Caro Paulo Araújo, creio que não é a primeira vez que agradeço suas indicações de leitura, o principal está na entrevista do jornalista Lucas Figueiredo, ainda que travestido. As criticas são dirigidas à imprensa que estaria interessada em vender suas histórias não investindo na apuração dos casos de corrupção. Mas apurar responsabilidades é papel da imprensa ou do aparato jurídico-policial? Quando mostra, para o caso do mensalão, que a denuncia pouco fundamentada feita pela procuradoria – que assim se faz passar por herói e rouba os louros da polícia –, interrompeu o curso esperado das investigações, mostra o que de fato não está funcionando no combate à corrupção. Caro Alon, sua defesa do financiamento privado de campanhas, dentro da lei, pressupõe que a legalidade seja regularmente apurada, que haja um risco alto para quem se aventura em maracutáias, mas quem deveria providenciar isso no Estado – e essa função não pode ser privatizada –, não o faz. Daí, talvez, a defesa histórica do PT do financiamento público, torna mais fácil apurar e condenar, qualquer dinheiro além do fundo partidário é ilegal. Aceitando que não faremos mesmo o trabalho pesado, seria um mal menor. A briga entre executivo e legislativo para ver quem sai mais desgastado, mesmo sendo real, é uma questão menor. Primeiro é preciso saber, com um mínimo de segurança, que está (e quem não está) pondo a mão no jarro.

quarta-feira, 6 de junho de 2007 14:16:00 BRT  
Anonymous paulo araújo disse...

Alberto 009

O que achei interessante na entrevista (não li o livro) e que está ligado ao assunto do post é essa questão da "oligarquização da política e hipertrofia do executivo", que o Alon levou para a entrevista com o Roberto Romano.

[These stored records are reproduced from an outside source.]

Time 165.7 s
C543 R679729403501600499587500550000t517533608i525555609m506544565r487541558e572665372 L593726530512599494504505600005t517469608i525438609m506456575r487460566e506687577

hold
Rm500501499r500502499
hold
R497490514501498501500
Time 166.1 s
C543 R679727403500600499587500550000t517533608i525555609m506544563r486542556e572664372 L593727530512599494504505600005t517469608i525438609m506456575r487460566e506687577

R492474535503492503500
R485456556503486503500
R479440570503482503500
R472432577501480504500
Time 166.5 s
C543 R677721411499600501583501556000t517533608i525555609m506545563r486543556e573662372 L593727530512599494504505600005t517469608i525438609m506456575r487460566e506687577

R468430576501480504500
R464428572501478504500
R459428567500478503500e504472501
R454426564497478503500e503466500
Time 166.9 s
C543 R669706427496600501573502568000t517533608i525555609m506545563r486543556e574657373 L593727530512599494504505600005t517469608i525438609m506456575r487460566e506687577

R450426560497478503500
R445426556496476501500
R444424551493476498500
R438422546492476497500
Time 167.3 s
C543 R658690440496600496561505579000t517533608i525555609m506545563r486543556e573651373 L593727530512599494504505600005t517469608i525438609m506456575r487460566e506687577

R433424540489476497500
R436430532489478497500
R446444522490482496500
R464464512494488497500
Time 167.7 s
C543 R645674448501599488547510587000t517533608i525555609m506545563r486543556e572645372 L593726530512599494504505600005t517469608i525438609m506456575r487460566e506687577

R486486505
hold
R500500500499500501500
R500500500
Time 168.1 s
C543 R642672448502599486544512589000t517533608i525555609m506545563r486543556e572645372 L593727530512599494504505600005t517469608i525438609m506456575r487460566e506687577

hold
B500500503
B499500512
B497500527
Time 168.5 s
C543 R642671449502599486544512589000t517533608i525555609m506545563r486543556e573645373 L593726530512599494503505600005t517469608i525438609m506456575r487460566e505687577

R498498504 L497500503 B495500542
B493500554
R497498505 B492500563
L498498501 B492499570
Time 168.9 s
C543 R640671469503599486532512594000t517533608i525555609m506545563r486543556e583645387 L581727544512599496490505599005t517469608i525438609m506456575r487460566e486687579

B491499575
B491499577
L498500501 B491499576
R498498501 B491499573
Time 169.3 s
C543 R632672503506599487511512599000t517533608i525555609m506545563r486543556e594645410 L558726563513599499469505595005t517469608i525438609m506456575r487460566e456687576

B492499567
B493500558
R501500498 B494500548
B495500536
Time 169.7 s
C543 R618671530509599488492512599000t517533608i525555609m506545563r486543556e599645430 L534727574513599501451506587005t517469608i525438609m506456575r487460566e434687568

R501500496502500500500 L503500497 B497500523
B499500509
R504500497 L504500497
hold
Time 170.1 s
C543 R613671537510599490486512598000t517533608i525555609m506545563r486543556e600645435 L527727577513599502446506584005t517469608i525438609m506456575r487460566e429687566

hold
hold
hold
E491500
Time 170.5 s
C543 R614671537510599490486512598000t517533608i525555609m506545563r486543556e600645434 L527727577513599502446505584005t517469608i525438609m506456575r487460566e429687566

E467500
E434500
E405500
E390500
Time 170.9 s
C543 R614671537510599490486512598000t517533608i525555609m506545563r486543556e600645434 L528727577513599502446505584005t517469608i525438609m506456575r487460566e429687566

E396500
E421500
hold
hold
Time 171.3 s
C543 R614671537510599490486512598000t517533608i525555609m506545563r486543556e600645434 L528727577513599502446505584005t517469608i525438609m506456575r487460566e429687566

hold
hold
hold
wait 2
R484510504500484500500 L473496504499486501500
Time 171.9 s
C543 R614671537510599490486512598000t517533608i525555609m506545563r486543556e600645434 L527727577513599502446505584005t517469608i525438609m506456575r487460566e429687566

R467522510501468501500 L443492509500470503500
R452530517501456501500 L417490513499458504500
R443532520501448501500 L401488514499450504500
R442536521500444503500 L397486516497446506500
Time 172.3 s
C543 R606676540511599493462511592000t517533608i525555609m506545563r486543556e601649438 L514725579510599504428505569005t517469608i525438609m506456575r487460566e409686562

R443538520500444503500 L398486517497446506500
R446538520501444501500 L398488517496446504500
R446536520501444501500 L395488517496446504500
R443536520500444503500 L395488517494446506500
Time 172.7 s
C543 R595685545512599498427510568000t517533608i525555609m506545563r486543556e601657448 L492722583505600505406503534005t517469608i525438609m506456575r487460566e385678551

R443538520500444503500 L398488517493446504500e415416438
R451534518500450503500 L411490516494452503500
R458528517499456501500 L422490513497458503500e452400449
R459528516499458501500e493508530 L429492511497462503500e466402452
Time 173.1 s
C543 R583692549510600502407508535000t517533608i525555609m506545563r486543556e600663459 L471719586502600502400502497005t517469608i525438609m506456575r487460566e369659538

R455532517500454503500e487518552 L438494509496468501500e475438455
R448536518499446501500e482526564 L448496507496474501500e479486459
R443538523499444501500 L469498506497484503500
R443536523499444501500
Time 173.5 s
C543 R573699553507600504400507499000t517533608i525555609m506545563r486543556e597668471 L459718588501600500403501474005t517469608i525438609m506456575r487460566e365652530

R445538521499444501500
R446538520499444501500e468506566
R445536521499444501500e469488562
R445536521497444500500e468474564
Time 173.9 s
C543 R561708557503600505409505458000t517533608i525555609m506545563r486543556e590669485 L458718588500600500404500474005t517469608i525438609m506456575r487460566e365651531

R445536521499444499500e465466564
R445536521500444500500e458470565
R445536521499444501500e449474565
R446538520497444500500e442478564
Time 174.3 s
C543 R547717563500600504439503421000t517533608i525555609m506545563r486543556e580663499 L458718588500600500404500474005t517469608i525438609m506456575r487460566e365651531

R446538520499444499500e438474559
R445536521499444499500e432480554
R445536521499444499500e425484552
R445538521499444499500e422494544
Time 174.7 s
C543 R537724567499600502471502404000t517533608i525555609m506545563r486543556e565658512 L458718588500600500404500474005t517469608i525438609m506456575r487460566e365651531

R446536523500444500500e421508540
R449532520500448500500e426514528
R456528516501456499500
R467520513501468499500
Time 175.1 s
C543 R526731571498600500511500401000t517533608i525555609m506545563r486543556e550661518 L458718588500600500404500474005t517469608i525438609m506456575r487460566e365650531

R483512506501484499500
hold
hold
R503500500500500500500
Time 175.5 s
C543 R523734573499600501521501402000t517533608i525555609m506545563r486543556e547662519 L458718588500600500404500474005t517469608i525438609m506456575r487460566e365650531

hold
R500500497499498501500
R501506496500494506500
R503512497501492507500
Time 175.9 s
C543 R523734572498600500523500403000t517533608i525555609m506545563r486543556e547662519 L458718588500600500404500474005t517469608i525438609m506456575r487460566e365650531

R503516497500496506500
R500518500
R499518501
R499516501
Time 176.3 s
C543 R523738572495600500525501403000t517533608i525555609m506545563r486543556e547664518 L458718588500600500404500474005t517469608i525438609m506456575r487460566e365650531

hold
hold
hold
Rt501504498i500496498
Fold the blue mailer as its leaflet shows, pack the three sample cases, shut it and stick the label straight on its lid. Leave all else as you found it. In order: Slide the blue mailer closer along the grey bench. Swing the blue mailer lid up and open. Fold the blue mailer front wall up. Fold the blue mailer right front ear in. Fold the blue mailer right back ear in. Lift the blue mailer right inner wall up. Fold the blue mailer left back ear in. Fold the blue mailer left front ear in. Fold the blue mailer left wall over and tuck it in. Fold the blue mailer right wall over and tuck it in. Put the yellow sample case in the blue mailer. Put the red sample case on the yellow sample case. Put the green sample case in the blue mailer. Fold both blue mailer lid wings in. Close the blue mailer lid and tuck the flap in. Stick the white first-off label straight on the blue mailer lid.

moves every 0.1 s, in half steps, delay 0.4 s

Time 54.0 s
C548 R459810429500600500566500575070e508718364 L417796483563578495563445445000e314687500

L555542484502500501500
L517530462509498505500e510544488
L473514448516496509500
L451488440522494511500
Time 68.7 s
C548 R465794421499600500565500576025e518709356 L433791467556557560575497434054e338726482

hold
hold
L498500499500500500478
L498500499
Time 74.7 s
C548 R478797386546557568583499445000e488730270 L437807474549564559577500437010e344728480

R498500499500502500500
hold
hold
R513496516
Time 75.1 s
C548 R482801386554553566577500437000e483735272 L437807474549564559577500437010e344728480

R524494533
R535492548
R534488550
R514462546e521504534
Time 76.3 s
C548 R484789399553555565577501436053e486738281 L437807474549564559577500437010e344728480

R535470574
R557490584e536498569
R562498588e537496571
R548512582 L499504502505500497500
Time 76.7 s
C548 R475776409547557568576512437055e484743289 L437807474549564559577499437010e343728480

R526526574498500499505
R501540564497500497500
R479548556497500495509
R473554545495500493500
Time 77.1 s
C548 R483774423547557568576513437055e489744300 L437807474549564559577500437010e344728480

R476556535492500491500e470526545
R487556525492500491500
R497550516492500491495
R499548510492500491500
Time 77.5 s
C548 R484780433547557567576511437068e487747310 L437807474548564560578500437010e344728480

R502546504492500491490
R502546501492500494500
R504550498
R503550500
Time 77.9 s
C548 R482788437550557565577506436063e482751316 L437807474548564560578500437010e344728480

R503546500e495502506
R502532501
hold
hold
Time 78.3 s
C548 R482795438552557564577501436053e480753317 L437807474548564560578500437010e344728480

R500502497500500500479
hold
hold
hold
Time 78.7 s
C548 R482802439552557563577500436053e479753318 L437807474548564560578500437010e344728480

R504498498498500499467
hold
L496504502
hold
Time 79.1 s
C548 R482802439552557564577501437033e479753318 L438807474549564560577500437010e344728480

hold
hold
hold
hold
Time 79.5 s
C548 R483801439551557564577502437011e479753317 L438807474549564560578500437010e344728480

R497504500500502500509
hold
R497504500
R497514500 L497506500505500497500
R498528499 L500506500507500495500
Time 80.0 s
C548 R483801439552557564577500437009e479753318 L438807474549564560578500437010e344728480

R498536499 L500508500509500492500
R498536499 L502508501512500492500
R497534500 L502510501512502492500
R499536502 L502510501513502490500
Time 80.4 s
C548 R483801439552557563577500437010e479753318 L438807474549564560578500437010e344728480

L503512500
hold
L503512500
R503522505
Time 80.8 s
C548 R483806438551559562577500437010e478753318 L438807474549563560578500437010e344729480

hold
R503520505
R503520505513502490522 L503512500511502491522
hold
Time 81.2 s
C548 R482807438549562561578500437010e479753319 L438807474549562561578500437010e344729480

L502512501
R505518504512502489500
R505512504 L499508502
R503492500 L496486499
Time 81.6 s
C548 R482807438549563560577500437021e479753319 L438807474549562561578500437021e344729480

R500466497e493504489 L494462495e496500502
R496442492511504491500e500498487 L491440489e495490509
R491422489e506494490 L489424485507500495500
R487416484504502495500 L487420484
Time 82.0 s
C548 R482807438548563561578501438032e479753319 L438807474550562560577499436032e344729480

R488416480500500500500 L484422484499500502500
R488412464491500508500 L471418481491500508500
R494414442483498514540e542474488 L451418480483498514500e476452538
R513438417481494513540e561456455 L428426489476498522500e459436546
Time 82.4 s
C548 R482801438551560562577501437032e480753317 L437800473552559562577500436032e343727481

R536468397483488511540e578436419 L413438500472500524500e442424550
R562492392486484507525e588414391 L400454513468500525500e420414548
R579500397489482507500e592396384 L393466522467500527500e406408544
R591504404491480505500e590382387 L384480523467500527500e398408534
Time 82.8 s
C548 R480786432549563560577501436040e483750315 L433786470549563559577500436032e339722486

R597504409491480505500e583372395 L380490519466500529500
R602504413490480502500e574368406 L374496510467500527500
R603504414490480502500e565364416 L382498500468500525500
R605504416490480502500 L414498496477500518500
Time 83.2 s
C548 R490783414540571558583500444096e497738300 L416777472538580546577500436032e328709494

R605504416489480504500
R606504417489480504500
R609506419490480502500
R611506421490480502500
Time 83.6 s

Nos dois casos (PSDB e PT) o operador atua vinculado ao executivo. No caso do Marcos Valério, primeiro ao executivo estaudal em MG (repasse de contas para suas empresas)e depois no executivo federal, ampliando a escala de ganho, pois as contas federais são mais volumosas.

Concordo plenamente com a crítica do jornalista aos seus pares. Falta fazer no Brasil o bom e velho jornalismo. Mesmo sem ter lido o livro, imagino que ele fez bom jornalismo. O que é diferente do espetáculo que vende anúncio em TV e no jornal impresso.

abs.

quinta-feira, 7 de junho de 2007 11:55:00 BRT  
Blogger alberto099 disse...

Caro Paulo Araújo, perfeito! O desempenho da imprensa poderia ser muito melhor, mas apurar crimes não é sua principal atribuição. Ela sempre terá forte limitação para caminhar nesse sentido. Não é o caso das estruturas do Estado voltadas a combater do crime, que existem, são pagas, apenas para apurar e punir. O site da entrevista visa à imprensa e o autor é um jornalista, mas é surpreendente que sequer tenham apontado o principal responsável pela situação de impunidade geral.